An overarching issue seems to be the absence of productive dialogue between patients, carers, clinicians, researchers, medical institutions, the catheter device industry and funding bodies. Despite efforts by the NHS to increase awareness in continence care, many patients and clinicians still lack important knowledge about catheter alternatives, and the Foley remains the first port of call, even in cases when it could be avoided. Despite clear evidence of the health consequences of an old-fashioned catheter, and the huge financial burden it places on the NHS, device regulators are not inciting change, and research into alternatives is insufficiently encouraged. Despite alternatives being developed by researchers and academics, a lack of funds, extensive bureaucracy and the inexistence of straight-forward communication routes to commercialisation are freezing progress.

“It’s such an incredibly slow process and it’s the dialogue between all the different people that is really important”, Jacq Emkes tells me. “More support for collaborations between industry and academia would help to get this research from the laboratory to the marketplace and into the clinic to ultimately benefit patients”, says Dr Irwin. In his correspondence with me, Prof Feneley called for “interdisciplinary collaboration and discussion”, and highlighted the crucial need for dialogue with investment bodies “we need some substantial [commercial] funding to support this interdisciplinary project”.

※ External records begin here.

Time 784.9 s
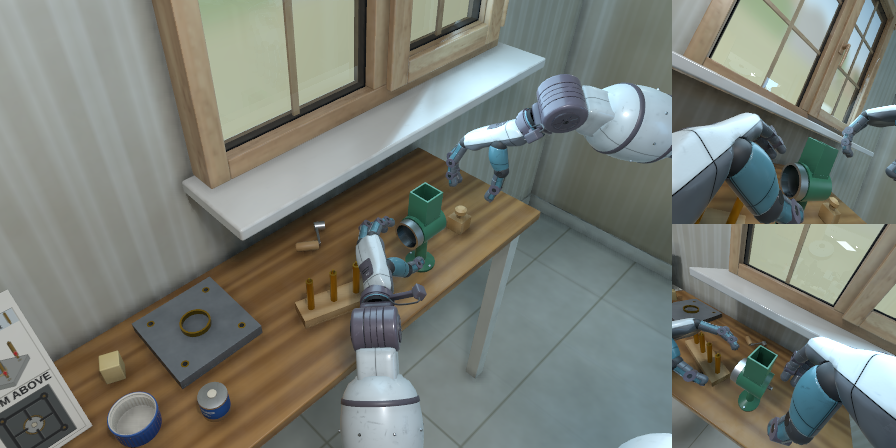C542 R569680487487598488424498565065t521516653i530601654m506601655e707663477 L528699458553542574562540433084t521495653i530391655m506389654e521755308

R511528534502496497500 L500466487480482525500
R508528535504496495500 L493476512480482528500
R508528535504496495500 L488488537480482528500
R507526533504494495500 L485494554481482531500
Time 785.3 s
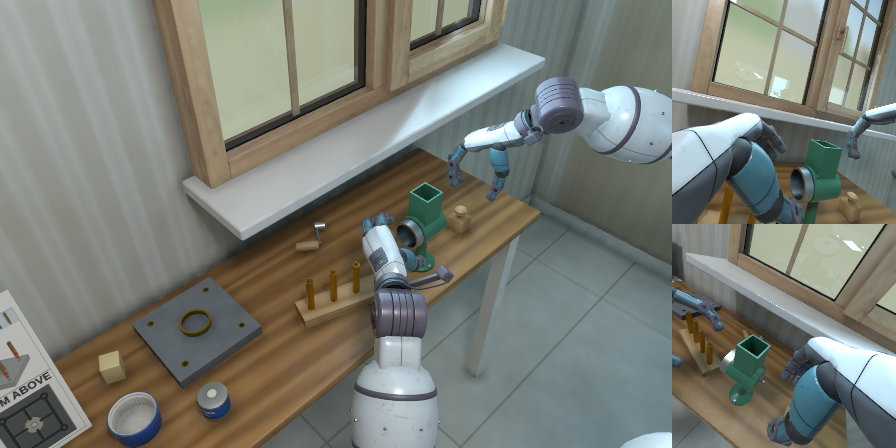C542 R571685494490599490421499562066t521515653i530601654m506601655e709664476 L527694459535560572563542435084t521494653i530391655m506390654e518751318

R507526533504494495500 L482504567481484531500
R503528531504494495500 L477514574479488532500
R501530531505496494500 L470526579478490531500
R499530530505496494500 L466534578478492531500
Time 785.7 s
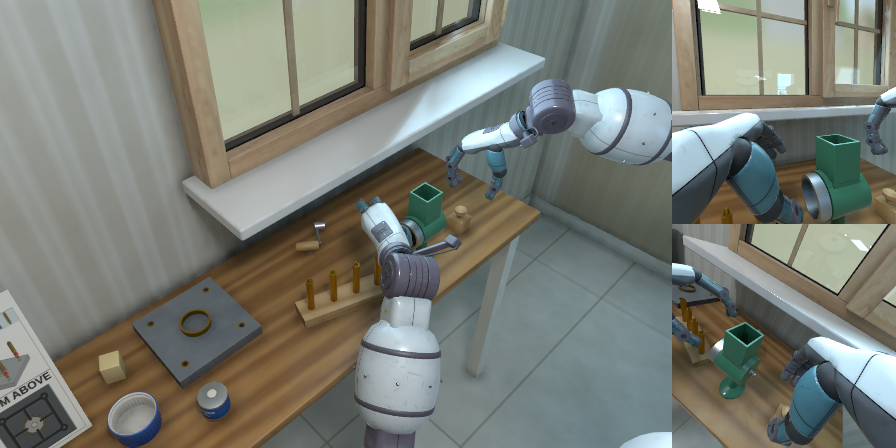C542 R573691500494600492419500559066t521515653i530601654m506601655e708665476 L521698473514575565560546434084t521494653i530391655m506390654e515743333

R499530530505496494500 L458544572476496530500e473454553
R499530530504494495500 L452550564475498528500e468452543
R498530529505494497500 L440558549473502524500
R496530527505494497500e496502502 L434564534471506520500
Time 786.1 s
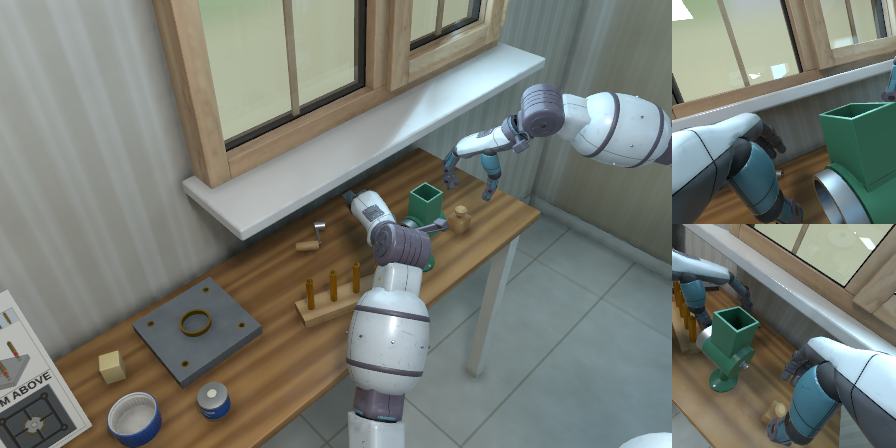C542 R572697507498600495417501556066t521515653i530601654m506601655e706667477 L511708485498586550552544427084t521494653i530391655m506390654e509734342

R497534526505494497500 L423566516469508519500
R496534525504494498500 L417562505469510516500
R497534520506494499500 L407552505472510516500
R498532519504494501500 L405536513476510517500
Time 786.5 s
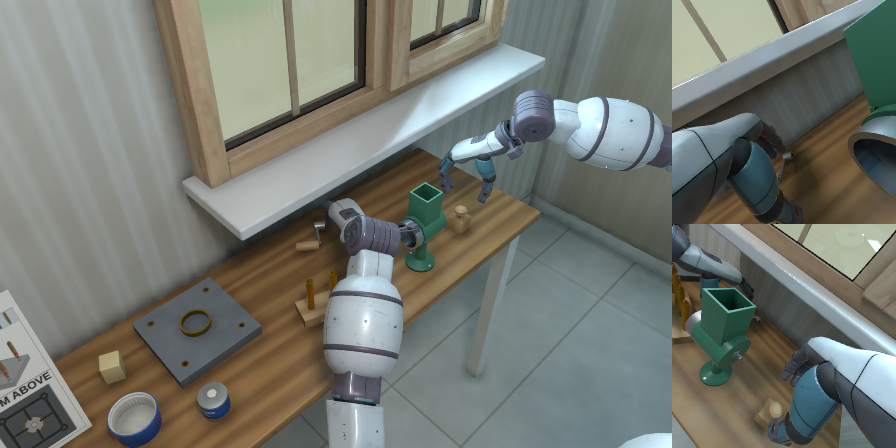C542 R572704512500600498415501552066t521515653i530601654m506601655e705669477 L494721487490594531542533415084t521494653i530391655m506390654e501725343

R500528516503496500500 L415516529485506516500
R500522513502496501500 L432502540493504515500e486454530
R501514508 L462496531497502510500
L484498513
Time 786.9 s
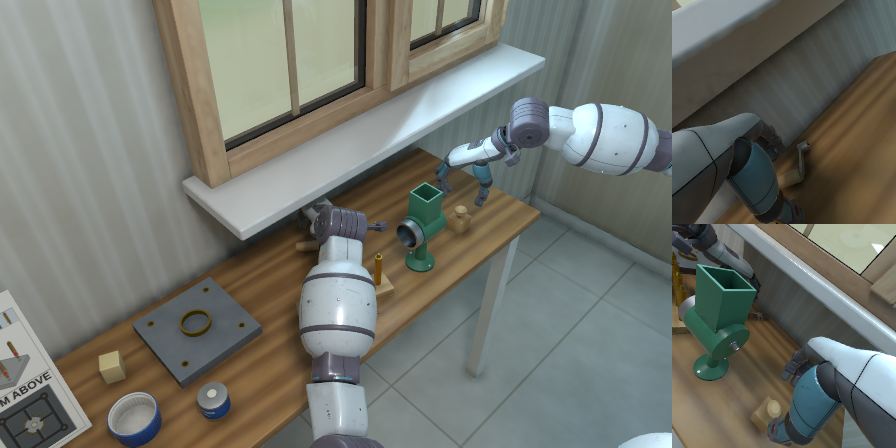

Prof Roger Feneley’s sad passing has been, in Jacq’s words, a “catalyst” – it has “gathered momentum” to continue a necessary campaign to improve the lives of many. Dialogue between patients, carers, researchers and physicians is intensifying, and their mission to raise awareness is taking flight. This movement advocating for awareness, collaboration and action is paving the way, perhaps, to the eminent urologist’s ultimate vision. Says Sam Martin: “Roger often talked about the need for a Centre for Clinical Excellence. Prof Mandy Fader kindly offered to head up a UK Centre, and various NHS, University Hospital Urology departments have expressed an interest in participating. We would like it to be called The Feneley Centre”.